The leader looked at him for a second.

"No," it said. "Fruit first. Elf after."

"The elf is hostage until the end."

"Fruit first."

Nathan processed.

*If I take the fruit first, I have no way to guarantee they release her.*

*If I insist on the opposite order, they refuse and we wait.*

*And while we wait, my mana regenerates.*

*Five per minute.*

*But if we wait too long, the leader loses patience.*

*Good. Compromise.*

"I take the fruit," Nathan said. "You bring Liaraen halfway between us. Release her there. I leave the fruit on the ground. We cross. Neither of us touches the other in the process."

The leader thought about it.

"Acceptable."

*Good.*

*Now go up. Take the fruit. And keep your eyes open.*

Nathan walked toward the circular rise.

---

He climbed the natural stone ramp leading to the tree’s base.

With each step, the air changed. The corruption grew lighter. When he crossed the edge of the five-meter radius, he felt a specific sensation of cleanliness. As if something inside his body had been tensing from exposure to the corruption without him noticing, and now could finally relax.

He approached the tree.

The fruit hung at face height.

Nathan looked at it for a moment.

*This is what the kingdom’s dungeons call S-Rank loot. This is what adventurers spend decades searching for. This is what kings collect.*

*And I have it in front of me at twenty-two years old.*

*With my whole life ahead to sell it and live comfortably.*

*Except I’m going to hand it over to a corrupted humanoid mole to save an aristocratic elf who only calls me by my first name when she thinks no one’s listening.*

*Fate has a strange sense of humor.*

He raised his hand.

The fruit released from the branch easily.

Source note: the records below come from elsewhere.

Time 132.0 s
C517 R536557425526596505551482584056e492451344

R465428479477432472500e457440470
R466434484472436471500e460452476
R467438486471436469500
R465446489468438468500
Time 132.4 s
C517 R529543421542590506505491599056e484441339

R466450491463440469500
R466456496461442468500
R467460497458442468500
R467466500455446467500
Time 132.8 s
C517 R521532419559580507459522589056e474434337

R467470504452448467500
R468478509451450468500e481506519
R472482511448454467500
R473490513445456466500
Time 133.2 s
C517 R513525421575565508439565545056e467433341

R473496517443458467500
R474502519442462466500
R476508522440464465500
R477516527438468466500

Nathan held it. It weighed less than its size suggested. The surface was warm, slightly. Like something alive.

He descended the ramp.

---

At the foot of the rise, the leader had ordered the two agile ones holding Liaraen to bring her forward.

They advanced with her to the halfway point between Nathan and the group. Approximately five meters from the tree. Five meters from the group. Nathan was at the edge of the protected radius. The fruit in his right hand.

The agile ones released Liaraen.

She stepped forward.

Nathan placed the fruit on the ground between them.

And they began to walk.

Liaraen toward Nathan. Nathan toward Liaraen. Nathan crossed Liaraen. Their eyes met for half a second. Neither said anything. Nathan walked two more steps to allow Liaraen to reach the safe position behind him.

He turned to look at the group.

The two agile creatures approached the fruit.

Everything was going exactly as agreed.

Which was exactly the moment it stopped going as agreed.